I am trying to replicate the results from a paper.
"Two-dimensional Fourier Transform (2D-FT) in space and time along sections of constant latitude (east-west) and longitude (north-south) were used to characterize the spectrum of the simulated flux variability south of 40degS." - Lenton et al(2006)
The figures published show "the log of the variance of the 2D-FT".
I have tried to create an array consisting of the seasonal cycle of similar data as well as the noise. I have defined the noise as the original array minus the signal array.
Here is the code that I used to plot the 2D-FT of the signal array averaged in latitude:
import numpy as np
from numpy import ma
from matplotlib import pyplot as plt
from Scientific.IO.NetCDF import NetCDFFile
### input directory
indir = '/home/nicholas/data/'
### get the flux data which is in
### [time(5day ave for 10 years),latitude,longitude]
nc = NetCDFFile(indir + 'CFLX_2000_2009.nc','r')
cflux_southern_ocean = nc.variables['Cflx'][:,10:50,:]
cflux_southern_ocean = ma.masked_values(cflux_southern_ocean,1e+20) # mask land
nc.close()
cflux = cflux_southern_ocean*1e08 # change units of data from mmol/m^2/s
### create an array that consists of the seasonal signal fro each pixel
year_stack = np.split(cflux, 10, axis=0)
year_stack = np.array(year_stack)
signal_array = np.tile(np.mean(year_stack, axis=0), (10, 1, 1))
signal_array = ma.masked_where(signal_array > 1e20, signal_array) # need to mask
### average the array over latitude(or longitude)
signal_time_lon = ma.mean(signal_array, axis=1)
### do a 2D Fourier Transform of the time/space image
ft = np.fft.fft2(signal_time_lon)
mgft = np.abs(ft)
ps = mgft**2
log_ps = np.log(mgft)
log_mgft= np.log(mgft)
Every second row of the ft consists completely of zeros. Why is this?
Would it be acceptable to add a randomly small number to the signal to avoid this.
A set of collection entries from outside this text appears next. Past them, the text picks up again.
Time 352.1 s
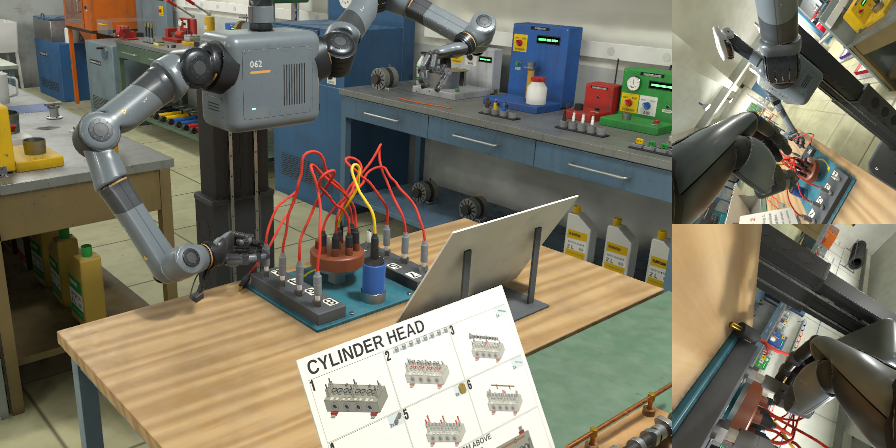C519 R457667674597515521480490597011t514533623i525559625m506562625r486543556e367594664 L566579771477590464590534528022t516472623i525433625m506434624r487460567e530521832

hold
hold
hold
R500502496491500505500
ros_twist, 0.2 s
signal_time_lon = signal_time_lon + np.random.randint(0,9,size=(730, 182))*1e-05
EDIT: Adding images and clarify meaning
The output of rfft2 still appears to be a complex array. Using fftshift shifts the edges of the image to the centre; I still have a power spectrum regardless. I expect that the reason that I get rows of zeros is that I have re-created the timeseries for each pixel. The ft[0, 0] pixel contains the mean of the signal. So the ft[1, 0] corresponds to a sinusoid with one cycle over the entire signal in the rows of the starting image.
Here are is the starting image using following code:
plt.pcolormesh(signal_time_lon); plt.colorbar(); plt.axis('tight')
Here is result using following code:
ft = np.fft.rfft2(signal_time_lon)
mgft = np.abs(ft)
ps = mgft**2
log_ps = np.log1p(mgft)
plt.pcolormesh(log_ps); plt.colorbar(); plt.axis('tight')
It may not be clear in the image but it is only every second row that contains completely zeros. Every tenth pixel (log_ps[10, 0]) is a high value. The other pixels (log_ps[2, 0], log_ps[4, 0] etc) have very low values.
Consider the following example:
In [59]: from scipy import absolute, fft
In [60]: absolute(fft([1,2,3,4]))
Out[60]: array([ 10. , 2.82842712, 2. , 2.82842712])
In [61]: absolute(fft([1,2,3,4, 1,2,3,4]))
Out[61]:
array([ 20. , 0. , 5.65685425, 0. ,
4. , 0. , 5.65685425, 0. ])
In [62]: absolute(fft([1,2,3,4, 1,2,3,4, 1,2,3,4]))
Out[62]:
array([ 30. , 0. , 0. , 8.48528137,
0. , 0. , 6. , 0. ,
0. , 8.48528137, 0. , 0. ])
If X[k] = fft(x), and Y[k] = fft([x x]), then Y[2k] = 2*X[k] for k in {0, 1, ..., N-1} and zero otherwise.
Therefore, I would look into how your signal_time_lon is being tiled. That may be where the problem lies.